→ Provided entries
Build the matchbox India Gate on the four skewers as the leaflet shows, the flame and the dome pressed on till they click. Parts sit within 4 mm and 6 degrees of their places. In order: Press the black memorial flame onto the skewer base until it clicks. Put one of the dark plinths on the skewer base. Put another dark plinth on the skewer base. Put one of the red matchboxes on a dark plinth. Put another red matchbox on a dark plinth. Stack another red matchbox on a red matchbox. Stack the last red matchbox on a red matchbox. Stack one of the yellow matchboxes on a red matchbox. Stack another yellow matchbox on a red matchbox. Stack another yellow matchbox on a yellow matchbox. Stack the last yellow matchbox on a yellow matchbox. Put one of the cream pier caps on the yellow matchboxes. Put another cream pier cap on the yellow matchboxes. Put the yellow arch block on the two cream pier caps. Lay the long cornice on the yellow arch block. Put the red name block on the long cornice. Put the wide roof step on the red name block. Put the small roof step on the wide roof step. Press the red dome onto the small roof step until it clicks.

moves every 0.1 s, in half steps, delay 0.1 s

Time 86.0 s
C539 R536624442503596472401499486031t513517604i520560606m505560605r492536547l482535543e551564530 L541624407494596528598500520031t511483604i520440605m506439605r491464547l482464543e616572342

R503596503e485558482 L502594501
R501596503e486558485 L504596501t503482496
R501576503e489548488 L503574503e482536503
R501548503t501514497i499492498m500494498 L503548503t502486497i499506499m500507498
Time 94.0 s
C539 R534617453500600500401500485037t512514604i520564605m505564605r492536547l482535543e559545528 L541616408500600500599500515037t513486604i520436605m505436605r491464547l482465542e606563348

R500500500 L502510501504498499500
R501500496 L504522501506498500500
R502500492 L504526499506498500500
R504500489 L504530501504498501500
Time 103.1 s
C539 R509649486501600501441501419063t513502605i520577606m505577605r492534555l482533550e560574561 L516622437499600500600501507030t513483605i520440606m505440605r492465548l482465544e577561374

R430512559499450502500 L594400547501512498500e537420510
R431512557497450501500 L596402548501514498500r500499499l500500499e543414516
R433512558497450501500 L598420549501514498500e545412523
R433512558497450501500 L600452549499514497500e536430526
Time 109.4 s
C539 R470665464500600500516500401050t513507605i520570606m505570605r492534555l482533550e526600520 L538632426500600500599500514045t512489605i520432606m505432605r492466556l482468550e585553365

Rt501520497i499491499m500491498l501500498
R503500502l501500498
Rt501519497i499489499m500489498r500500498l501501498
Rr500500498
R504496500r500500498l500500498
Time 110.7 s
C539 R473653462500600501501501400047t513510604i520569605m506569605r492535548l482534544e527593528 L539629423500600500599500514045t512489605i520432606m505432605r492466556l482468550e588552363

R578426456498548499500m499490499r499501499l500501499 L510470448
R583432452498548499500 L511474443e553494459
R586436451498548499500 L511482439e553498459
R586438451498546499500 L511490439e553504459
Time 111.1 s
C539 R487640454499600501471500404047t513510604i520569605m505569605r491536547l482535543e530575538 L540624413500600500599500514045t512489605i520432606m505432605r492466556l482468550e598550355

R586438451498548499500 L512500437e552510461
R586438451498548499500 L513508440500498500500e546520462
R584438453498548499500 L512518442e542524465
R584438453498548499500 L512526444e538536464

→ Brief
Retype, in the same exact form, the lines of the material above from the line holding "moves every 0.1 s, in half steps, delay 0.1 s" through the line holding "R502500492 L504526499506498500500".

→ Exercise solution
moves every 0.1 s, in half steps, delay 0.1 s

Time 86.0 s
C539 R536624442503596472401499486031t513517604i520560606m505560605r492536547l482535543e551564530 L541624407494596528598500520031t511483604i520440605m506439605r491464547l482464543e616572342

R503596503e485558482 L502594501
R501596503e486558485 L504596501t503482496
R501576503e489548488 L503574503e482536503
R501548503t501514497i499492498m500494498 L503548503t502486497i499506499m500507498
Time 94.0 s
C539 R534617453500600500401500485037t512514604i520564605m505564605r492536547l482535543e559545528 L541616408500600500599500515037t513486604i520436605m505436605r491464547l482465542e606563348

R500500500 L502510501504498499500
R501500496 L504522501506498500500
R502500492 L504526499506498500500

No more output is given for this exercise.